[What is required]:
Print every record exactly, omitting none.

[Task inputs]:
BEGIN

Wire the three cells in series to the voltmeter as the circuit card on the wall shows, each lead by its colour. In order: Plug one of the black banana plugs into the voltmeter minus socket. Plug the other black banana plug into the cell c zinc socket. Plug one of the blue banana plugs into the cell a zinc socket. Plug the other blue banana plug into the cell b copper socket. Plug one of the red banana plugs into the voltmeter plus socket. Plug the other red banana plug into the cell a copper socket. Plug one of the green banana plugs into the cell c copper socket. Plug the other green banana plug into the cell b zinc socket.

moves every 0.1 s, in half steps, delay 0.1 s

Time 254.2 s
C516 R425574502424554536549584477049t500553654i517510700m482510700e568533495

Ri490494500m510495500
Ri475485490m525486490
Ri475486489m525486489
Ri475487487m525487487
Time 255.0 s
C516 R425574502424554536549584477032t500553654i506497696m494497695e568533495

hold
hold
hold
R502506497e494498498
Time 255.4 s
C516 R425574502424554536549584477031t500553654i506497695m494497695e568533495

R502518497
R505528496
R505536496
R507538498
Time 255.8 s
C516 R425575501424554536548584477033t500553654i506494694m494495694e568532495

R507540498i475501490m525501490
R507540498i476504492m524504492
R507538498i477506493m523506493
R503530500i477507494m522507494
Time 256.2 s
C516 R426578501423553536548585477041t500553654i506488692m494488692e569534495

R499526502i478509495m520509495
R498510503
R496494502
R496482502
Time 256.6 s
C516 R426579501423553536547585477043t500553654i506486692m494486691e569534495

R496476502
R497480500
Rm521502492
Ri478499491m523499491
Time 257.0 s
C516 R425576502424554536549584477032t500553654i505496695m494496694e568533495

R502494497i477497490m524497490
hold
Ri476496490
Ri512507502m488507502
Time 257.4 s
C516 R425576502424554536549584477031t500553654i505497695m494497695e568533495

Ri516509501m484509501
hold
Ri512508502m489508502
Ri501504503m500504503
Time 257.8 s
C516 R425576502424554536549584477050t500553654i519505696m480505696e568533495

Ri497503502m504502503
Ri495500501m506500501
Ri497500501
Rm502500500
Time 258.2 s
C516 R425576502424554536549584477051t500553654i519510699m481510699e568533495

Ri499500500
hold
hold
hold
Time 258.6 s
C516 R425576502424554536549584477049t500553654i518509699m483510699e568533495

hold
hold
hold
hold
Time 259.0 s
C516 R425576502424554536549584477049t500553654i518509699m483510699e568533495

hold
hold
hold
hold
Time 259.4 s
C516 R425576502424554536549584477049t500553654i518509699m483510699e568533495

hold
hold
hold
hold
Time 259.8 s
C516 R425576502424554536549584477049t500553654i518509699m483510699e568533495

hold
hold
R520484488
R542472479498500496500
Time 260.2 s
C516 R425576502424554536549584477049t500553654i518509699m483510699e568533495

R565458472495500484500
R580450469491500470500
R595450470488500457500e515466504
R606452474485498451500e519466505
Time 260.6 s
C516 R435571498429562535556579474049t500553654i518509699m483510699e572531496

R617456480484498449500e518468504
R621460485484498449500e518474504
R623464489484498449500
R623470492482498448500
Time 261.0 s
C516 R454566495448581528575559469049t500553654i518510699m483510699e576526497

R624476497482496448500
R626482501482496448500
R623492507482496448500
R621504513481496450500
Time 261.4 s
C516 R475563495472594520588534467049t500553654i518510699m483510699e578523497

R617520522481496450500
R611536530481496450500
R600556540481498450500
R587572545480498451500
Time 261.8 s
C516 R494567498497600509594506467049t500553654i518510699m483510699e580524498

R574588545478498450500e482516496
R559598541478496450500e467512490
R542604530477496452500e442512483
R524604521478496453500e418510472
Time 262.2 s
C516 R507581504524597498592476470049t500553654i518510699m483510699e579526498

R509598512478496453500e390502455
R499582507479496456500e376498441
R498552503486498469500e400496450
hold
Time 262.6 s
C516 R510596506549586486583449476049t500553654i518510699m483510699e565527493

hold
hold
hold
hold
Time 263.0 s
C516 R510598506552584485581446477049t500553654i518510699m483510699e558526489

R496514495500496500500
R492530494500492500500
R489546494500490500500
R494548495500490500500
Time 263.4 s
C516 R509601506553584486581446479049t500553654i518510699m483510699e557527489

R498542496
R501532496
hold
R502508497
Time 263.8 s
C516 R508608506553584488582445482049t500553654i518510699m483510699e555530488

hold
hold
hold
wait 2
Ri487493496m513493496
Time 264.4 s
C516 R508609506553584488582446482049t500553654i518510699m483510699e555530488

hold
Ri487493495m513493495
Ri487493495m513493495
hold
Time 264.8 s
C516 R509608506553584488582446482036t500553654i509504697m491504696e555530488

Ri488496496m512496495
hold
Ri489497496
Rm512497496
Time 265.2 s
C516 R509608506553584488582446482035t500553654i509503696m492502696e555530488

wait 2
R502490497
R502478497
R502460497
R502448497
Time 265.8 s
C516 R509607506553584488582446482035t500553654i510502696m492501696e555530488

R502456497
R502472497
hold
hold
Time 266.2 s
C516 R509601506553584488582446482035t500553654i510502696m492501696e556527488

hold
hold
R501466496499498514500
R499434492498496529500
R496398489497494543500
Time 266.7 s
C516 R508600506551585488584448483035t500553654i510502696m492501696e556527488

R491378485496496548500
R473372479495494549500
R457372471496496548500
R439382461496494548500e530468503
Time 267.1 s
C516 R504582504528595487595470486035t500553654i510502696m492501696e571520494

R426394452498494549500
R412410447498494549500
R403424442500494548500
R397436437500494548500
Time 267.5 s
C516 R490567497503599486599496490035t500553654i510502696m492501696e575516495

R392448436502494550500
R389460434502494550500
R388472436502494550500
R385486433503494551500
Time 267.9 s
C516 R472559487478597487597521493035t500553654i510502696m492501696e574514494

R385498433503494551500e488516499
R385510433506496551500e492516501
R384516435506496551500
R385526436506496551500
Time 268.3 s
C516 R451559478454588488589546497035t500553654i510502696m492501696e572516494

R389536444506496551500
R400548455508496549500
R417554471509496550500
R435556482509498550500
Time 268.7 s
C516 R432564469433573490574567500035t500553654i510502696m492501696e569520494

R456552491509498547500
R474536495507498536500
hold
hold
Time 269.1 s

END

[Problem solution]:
Wire the three cells in series to the voltmeter as the circuit card on the wall shows, each lead by its colour. In order: Plug one of the black banana plugs into the voltmeter minus socket. Plug the other black banana plug into the cell c zinc socket. Plug one of the blue banana plugs into the cell a zinc socket. Plug the other blue banana plug into the cell b copper socket. Plug one of the red banana plugs into the voltmeter plus socket. Plug the other red banana plug into the cell a copper socket. Plug one of the green banana plugs into the cell c copper socket. Plug the other green banana plug into the cell b zinc socket.

moves every 0.1 s, in half steps, delay 0.1 s

Time 254.2 s
C516 R425574502424554536549584477049t500553654i517510700m482510700e568533495

Ri490494500m510495500
Ri475485490m525486490
Ri475486489m525486489
Ri475487487m525487487
Time 255.0 s
C516 R425574502424554536549584477032t500553654i506497696m494497695e568533495

hold
hold
hold
R502506497e494498498
Time 255.4 s
C516 R425574502424554536549584477031t500553654i506497695m494497695e568533495

R502518497
R505528496
R505536496
R507538498
Time 255.8 s
C516 R425575501424554536548584477033t500553654i506494694m494495694e568532495

R507540498i475501490m525501490
R507540498i476504492m524504492
R507538498i477506493m523506493
R503530500i477507494m522507494
Time 256.2 s
C516 R426578501423553536548585477041t500553654i506488692m494488692e569534495

R499526502i478509495m520509495
R498510503
R496494502
R496482502
Time 256.6 s
C516 R426579501423553536547585477043t500553654i506486692m494486691e569534495

R496476502
R497480500
Rm521502492
Ri478499491m523499491
Time 257.0 s
C516 R425576502424554536549584477032t500553654i505496695m494496694e568533495

R502494497i477497490m524497490
hold
Ri476496490
Ri512507502m488507502
Time 257.4 s
C516 R425576502424554536549584477031t500553654i505497695m494497695e568533495

Ri516509501m484509501
hold
Ri512508502m489508502
Ri501504503m500504503
Time 257.8 s
C516 R425576502424554536549584477050t500553654i519505696m480505696e568533495

Ri497503502m504502503
Ri495500501m506500501
Ri497500501
Rm502500500
Time 258.2 s
C516 R425576502424554536549584477051t500553654i519510699m481510699e568533495

Ri499500500
hold
hold
hold
Time 258.6 s
C516 R425576502424554536549584477049t500553654i518509699m483510699e568533495

hold
hold
hold
hold
Time 259.0 s
C516 R425576502424554536549584477049t500553654i518509699m483510699e568533495

hold
hold
hold
hold
Time 259.4 s
C516 R425576502424554536549584477049t500553654i518509699m483510699e568533495

hold
hold
hold
hold
Time 259.8 s
C516 R425576502424554536549584477049t500553654i518509699m483510699e568533495

hold
hold
R520484488
R542472479498500496500
Time 260.2 s
C516 R425576502424554536549584477049t500553654i518509699m483510699e568533495

R565458472495500484500
R580450469491500470500
R595450470488500457500e515466504
R606452474485498451500e519466505
Time 260.6 s
C516 R435571498429562535556579474049t500553654i518509699m483510699e572531496

R617456480484498449500e518468504
R621460485484498449500e518474504
R623464489484498449500
R623470492482498448500
Time 261.0 s
C516 R454566495448581528575559469049t500553654i518510699m483510699e576526497

R624476497482496448500
R626482501482496448500
R623492507482496448500
R621504513481496450500
Time 261.4 s
C516 R475563495472594520588534467049t500553654i518510699m483510699e578523497

R617520522481496450500
R611536530481496450500
R600556540481498450500
R587572545480498451500
Time 261.8 s
C516 R494567498497600509594506467049t500553654i518510699m483510699e580524498

R574588545478498450500e482516496
R559598541478496450500e467512490
R542604530477496452500e442512483
R524604521478496453500e418510472
Time 262.2 s
C516 R507581504524597498592476470049t500553654i518510699m483510699e579526498

R509598512478496453500e390502455
R499582507479496456500e376498441
R498552503486498469500e400496450
hold
Time 262.6 s
C516 R510596506549586486583449476049t500553654i518510699m483510699e565527493

hold
hold
hold
hold
Time 263.0 s
C516 R510598506552584485581446477049t500553654i518510699m483510699e558526489

R496514495500496500500
R492530494500492500500
R489546494500490500500
R494548495500490500500
Time 263.4 s
C516 R509601506553584486581446479049t500553654i518510699m483510699e557527489

R498542496
R501532496
hold
R502508497
Time 263.8 s
C516 R508608506553584488582445482049t500553654i518510699m483510699e555530488

hold
hold
hold
wait 2
Ri487493496m513493496
Time 264.4 s
C516 R508609506553584488582446482049t500553654i518510699m483510699e555530488

hold
Ri487493495m513493495
Ri487493495m513493495
hold
Time 264.8 s
C516 R509608506553584488582446482036t500553654i509504697m491504696e555530488

Ri488496496m512496495
hold
Ri489497496
Rm512497496
Time 265.2 s
C516 R509608506553584488582446482035t500553654i509503696m492502696e555530488

wait 2
R502490497
R502478497
R502460497
R502448497
Time 265.8 s
C516 R509607506553584488582446482035t500553654i510502696m492501696e555530488

R502456497
R502472497
hold
hold
Time 266.2 s
C516 R509601506553584488582446482035t500553654i510502696m492501696e556527488

hold
hold
R501466496499498514500
R499434492498496529500
R496398489497494543500
Time 266.7 s
C516 R508600506551585488584448483035t500553654i510502696m492501696e556527488

R491378485496496548500
R473372479495494549500
R457372471496496548500
R439382461496494548500e530468503
Time 267.1 s
C516 R504582504528595487595470486035t500553654i510502696m492501696e571520494

R426394452498494549500
R412410447498494549500
R403424442500494548500
R397436437500494548500
Time 267.5 s
C516 R490567497503599486599496490035t500553654i510502696m492501696e575516495

R392448436502494550500
R389460434502494550500
R388472436502494550500
R385486433503494551500
Time 267.9 s
C516 R472559487478597487597521493035t500553654i510502696m492501696e574514494

R385498433503494551500e488516499
R385510433506496551500e492516501
R384516435506496551500
R385526436506496551500
Time 268.3 s
C516 R451559478454588488589546497035t500553654i510502696m492501696e572516494

R389536444506496551500
R400548455508496549500
R417554471509496550500
R435556482509498550500
Time 268.7 s
C516 R432564469433573490574567500035t500553654i510502696m492501696e569520494

R456552491509498547500
R474536495507498536500
hold
hold
Time 269.1 s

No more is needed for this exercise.